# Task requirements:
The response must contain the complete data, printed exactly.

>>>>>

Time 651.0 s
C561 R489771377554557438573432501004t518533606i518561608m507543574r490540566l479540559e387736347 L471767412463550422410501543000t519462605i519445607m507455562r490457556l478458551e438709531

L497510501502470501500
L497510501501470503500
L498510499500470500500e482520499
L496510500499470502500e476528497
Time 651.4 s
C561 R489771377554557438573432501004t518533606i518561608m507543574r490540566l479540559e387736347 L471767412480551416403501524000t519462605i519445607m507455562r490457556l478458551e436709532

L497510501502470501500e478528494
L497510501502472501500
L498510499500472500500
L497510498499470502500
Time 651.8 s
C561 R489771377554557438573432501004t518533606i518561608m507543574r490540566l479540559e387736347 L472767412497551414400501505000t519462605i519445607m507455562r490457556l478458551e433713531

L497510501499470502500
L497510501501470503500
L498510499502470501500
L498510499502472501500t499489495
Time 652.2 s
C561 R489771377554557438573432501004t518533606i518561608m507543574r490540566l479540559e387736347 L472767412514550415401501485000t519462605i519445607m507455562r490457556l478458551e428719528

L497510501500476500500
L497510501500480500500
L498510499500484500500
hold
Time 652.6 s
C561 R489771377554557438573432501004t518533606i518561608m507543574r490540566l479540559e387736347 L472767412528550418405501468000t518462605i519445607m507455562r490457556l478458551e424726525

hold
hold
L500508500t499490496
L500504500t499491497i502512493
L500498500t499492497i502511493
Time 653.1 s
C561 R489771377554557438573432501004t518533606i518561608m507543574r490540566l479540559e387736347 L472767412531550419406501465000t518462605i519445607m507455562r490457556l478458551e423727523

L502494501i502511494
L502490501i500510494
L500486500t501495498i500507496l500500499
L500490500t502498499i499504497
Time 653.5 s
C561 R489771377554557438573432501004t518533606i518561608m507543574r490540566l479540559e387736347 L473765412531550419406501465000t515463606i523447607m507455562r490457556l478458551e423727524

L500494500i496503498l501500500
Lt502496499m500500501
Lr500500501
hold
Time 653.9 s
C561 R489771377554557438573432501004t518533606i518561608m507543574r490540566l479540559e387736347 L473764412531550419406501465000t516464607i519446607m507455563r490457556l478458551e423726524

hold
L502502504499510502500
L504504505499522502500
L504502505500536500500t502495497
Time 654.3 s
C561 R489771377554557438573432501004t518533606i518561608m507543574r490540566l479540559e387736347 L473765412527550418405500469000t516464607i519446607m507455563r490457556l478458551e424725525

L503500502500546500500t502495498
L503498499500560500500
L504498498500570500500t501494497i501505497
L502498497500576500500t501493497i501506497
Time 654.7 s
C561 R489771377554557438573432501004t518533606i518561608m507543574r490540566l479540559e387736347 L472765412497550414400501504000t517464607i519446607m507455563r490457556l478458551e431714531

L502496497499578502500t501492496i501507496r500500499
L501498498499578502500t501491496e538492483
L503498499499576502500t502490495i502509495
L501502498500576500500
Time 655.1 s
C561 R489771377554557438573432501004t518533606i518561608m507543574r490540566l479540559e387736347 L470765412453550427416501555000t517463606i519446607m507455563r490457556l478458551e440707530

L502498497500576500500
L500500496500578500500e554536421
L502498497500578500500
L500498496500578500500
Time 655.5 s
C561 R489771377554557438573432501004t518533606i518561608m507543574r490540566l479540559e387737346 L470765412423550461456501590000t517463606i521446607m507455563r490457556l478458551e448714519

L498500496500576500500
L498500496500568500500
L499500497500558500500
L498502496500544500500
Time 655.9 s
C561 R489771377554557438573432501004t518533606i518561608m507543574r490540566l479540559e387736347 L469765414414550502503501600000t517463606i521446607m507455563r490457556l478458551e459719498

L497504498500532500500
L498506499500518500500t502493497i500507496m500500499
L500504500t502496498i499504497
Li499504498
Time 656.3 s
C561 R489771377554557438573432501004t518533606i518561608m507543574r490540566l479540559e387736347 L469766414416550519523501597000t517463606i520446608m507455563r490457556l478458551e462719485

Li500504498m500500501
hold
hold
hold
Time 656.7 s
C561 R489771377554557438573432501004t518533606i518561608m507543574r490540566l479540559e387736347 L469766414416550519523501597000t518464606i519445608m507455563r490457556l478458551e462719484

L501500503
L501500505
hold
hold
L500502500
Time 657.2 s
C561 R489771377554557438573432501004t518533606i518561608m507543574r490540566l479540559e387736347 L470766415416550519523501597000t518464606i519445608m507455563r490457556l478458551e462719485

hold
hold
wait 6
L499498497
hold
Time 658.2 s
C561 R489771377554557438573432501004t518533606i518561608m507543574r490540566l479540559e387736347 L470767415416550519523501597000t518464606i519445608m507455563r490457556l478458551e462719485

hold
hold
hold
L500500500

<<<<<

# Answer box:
Time 651.0 s
C561 R489771377554557438573432501004t518533606i518561608m507543574r490540566l479540559e387736347 L471767412463550422410501543000t519462605i519445607m507455562r490457556l478458551e438709531

L497510501502470501500
L497510501501470503500
L498510499500470500500e482520499
L496510500499470502500e476528497
Time 651.4 s
C561 R489771377554557438573432501004t518533606i518561608m507543574r490540566l479540559e387736347 L471767412480551416403501524000t519462605i519445607m507455562r490457556l478458551e436709532

L497510501502470501500e478528494
L497510501502472501500
L498510499500472500500
L497510498499470502500
Time 651.8 s
C561 R489771377554557438573432501004t518533606i518561608m507543574r490540566l479540559e387736347 L472767412497551414400501505000t519462605i519445607m507455562r490457556l478458551e433713531

L497510501499470502500
L497510501501470503500
L498510499502470501500
L498510499502472501500t499489495
Time 652.2 s
C561 R489771377554557438573432501004t518533606i518561608m507543574r490540566l479540559e387736347 L472767412514550415401501485000t519462605i519445607m507455562r490457556l478458551e428719528

L497510501500476500500
L497510501500480500500
L498510499500484500500
hold
Time 652.6 s
C561 R489771377554557438573432501004t518533606i518561608m507543574r490540566l479540559e387736347 L472767412528550418405501468000t518462605i519445607m507455562r490457556l478458551e424726525

hold
hold
L500508500t499490496
L500504500t499491497i502512493
L500498500t499492497i502511493
Time 653.1 s
C561 R489771377554557438573432501004t518533606i518561608m507543574r490540566l479540559e387736347 L472767412531550419406501465000t518462605i519445607m507455562r490457556l478458551e423727523

L502494501i502511494
L502490501i500510494
L500486500t501495498i500507496l500500499
L500490500t502498499i499504497
Time 653.5 s
C561 R489771377554557438573432501004t518533606i518561608m507543574r490540566l479540559e387736347 L473765412531550419406501465000t515463606i523447607m507455562r490457556l478458551e423727524

L500494500i496503498l501500500
Lt502496499m500500501
Lr500500501
hold
Time 653.9 s
C561 R489771377554557438573432501004t518533606i518561608m507543574r490540566l479540559e387736347 L473764412531550419406501465000t516464607i519446607m507455563r490457556l478458551e423726524

hold
L502502504499510502500
L504504505499522502500
L504502505500536500500t502495497
Time 654.3 s
C561 R489771377554557438573432501004t518533606i518561608m507543574r490540566l479540559e387736347 L473765412527550418405500469000t516464607i519446607m507455563r490457556l478458551e424725525

L503500502500546500500t502495498
L503498499500560500500
L504498498500570500500t501494497i501505497
L502498497500576500500t501493497i501506497
Time 654.7 s
C561 R489771377554557438573432501004t518533606i518561608m507543574r490540566l479540559e387736347 L472765412497550414400501504000t517464607i519446607m507455563r490457556l478458551e431714531

L502496497499578502500t501492496i501507496r500500499
L501498498499578502500t501491496e538492483
L503498499499576502500t502490495i502509495
L501502498500576500500
Time 655.1 s
C561 R489771377554557438573432501004t518533606i518561608m507543574r490540566l479540559e387736347 L470765412453550427416501555000t517463606i519446607m507455563r490457556l478458551e440707530

L502498497500576500500
L500500496500578500500e554536421
L502498497500578500500
L500498496500578500500
Time 655.5 s
C561 R489771377554557438573432501004t518533606i518561608m507543574r490540566l479540559e387737346 L470765412423550461456501590000t517463606i521446607m507455563r490457556l478458551e448714519

L498500496500576500500
L498500496500568500500
L499500497500558500500
L498502496500544500500
Time 655.9 s
C561 R489771377554557438573432501004t518533606i518561608m507543574r490540566l479540559e387736347 L469765414414550502503501600000t517463606i521446607m507455563r490457556l478458551e459719498

L497504498500532500500
L498506499500518500500t502493497i500507496m500500499
L500504500t502496498i499504497
Li499504498
Time 656.3 s
C561 R489771377554557438573432501004t518533606i518561608m507543574r490540566l479540559e387736347 L469766414416550519523501597000t517463606i520446608m507455563r490457556l478458551e462719485

Li500504498m500500501
hold
hold
hold
Time 656.7 s
C561 R489771377554557438573432501004t518533606i518561608m507543574r490540566l479540559e387736347 L469766414416550519523501597000t518464606i519445608m507455563r490457556l478458551e462719484

L501500503
L501500505
hold
hold
L500502500
Time 657.2 s
C561 R489771377554557438573432501004t518533606i518561608m507543574r490540566l479540559e387736347 L470766415416550519523501597000t518464606i519445608m507455563r490457556l478458551e462719485

hold
hold
wait 6
L499498497
hold
Time 658.2 s
C561 R489771377554557438573432501004t518533606i518561608m507543574r490540566l479540559e387736347 L470767415416550519523501597000t518464606i519445608m507455563r490457556l478458551e462719485

hold
hold
hold
L500500500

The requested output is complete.